As for exporting, he said projects have been getting export licenses to move LNG from the Lower 48.
He said the state needs to announce to the world that Alaska’s gas will be available for the Asian market, work with the North Slope producers to market North Slope natural gas to Asian markets, begin working toward financing of a gas line and the LNG project and once long-term gas contracts and financing are secured, begin construction.
Pipeline as infrastructure The gas pipeline should be viewed as infrastructure, he said — and the state should share and shoulder some of the project risk. Walker said we wouldn’t expect Lynden or Carlile, major truckers in the state, to build a highway, and we shouldn’t expect the producers to build a pipeline.

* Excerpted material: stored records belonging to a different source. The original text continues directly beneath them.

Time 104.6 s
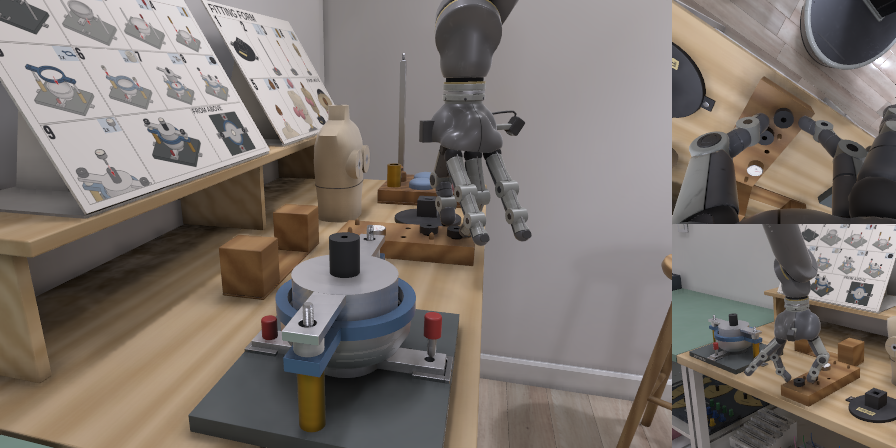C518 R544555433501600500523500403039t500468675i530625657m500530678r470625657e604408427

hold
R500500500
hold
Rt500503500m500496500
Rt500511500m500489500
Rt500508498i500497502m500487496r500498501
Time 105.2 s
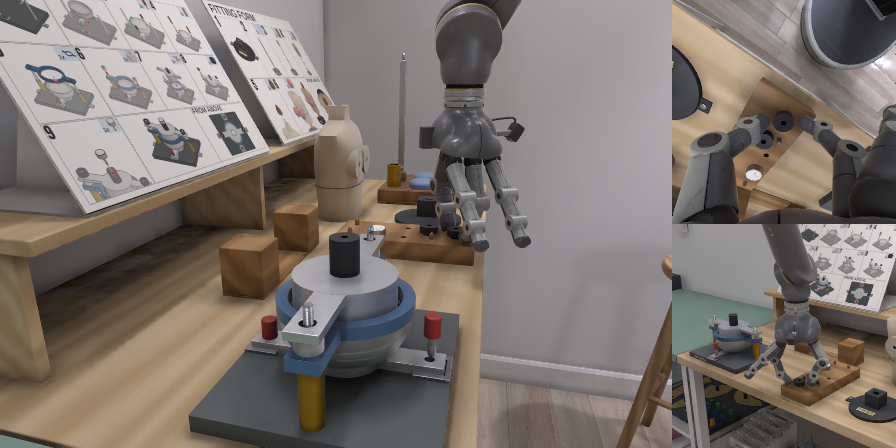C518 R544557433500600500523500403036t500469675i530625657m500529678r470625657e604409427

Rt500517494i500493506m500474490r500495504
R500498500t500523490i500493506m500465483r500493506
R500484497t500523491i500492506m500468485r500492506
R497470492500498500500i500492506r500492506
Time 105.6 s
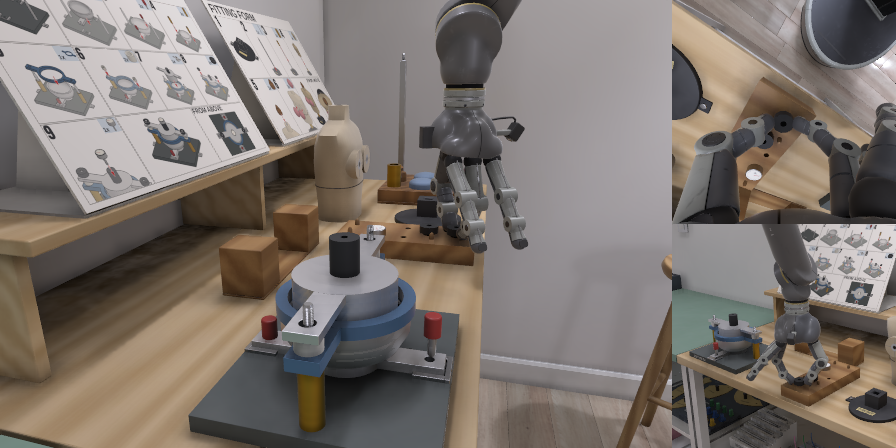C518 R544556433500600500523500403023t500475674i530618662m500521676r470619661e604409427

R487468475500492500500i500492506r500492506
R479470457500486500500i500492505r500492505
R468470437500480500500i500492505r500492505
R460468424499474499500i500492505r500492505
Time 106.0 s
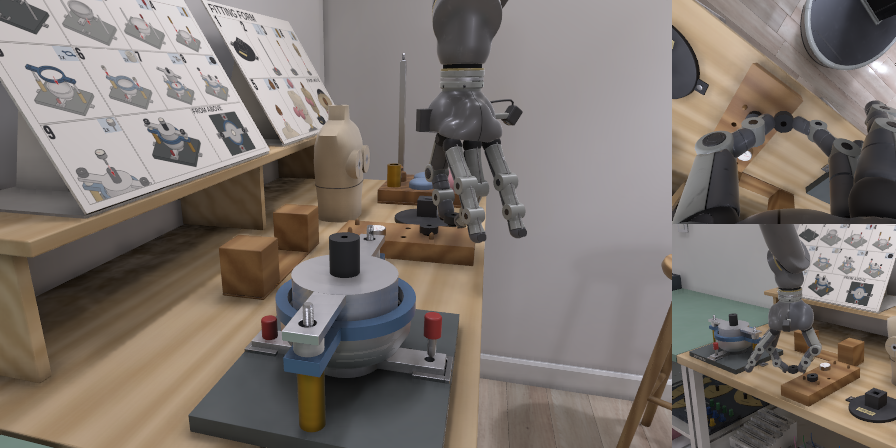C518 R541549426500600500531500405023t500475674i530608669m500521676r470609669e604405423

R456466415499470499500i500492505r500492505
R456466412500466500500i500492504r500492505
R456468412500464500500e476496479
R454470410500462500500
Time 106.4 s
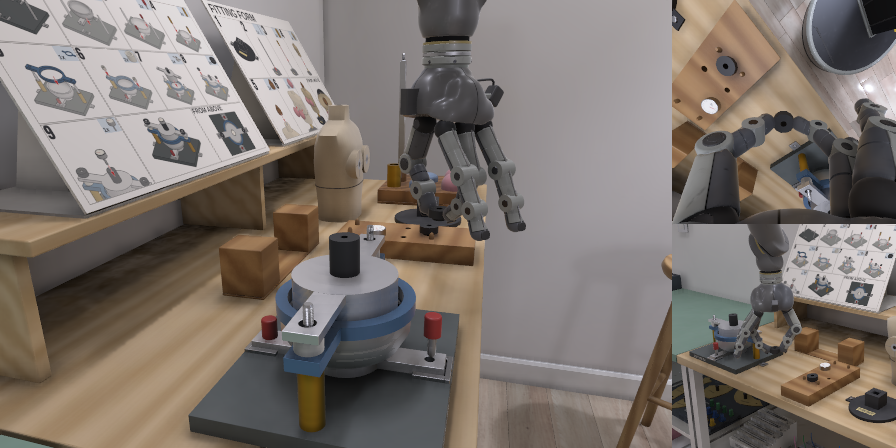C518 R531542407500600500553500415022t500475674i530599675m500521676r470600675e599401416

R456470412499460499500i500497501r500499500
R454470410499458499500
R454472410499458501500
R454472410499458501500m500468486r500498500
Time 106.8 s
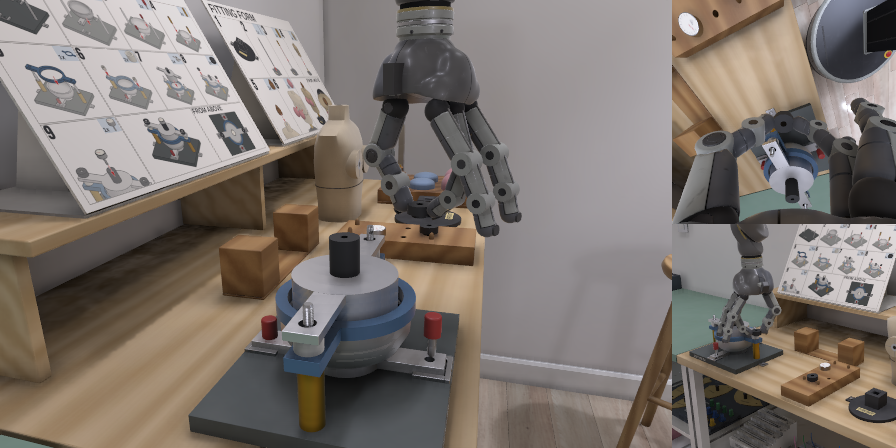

It makes sense for the state to get the gas line built, he said, just as it made sense for the Canadian government to own the first gas pipeline across Canada. But once the Canadian line was built, it was immediately sold, Walker noted.
ASAP, the small in-state line, wouldn’t have the same benefits as a larger line to export LNG, he said, and wouldn’t provide the lowest-cost energy to Alaskans.
Because the gas moved by ASAP would be for in-state use there would be no state revenue.
And because of the small volume, there would be no incentive for natural gas exploration on the North Slope, which is widely expected to result in more oil being found as well as more natural gas.
Walker said only one gas line will be built in the state, and it should be one that benefits all of Alaska.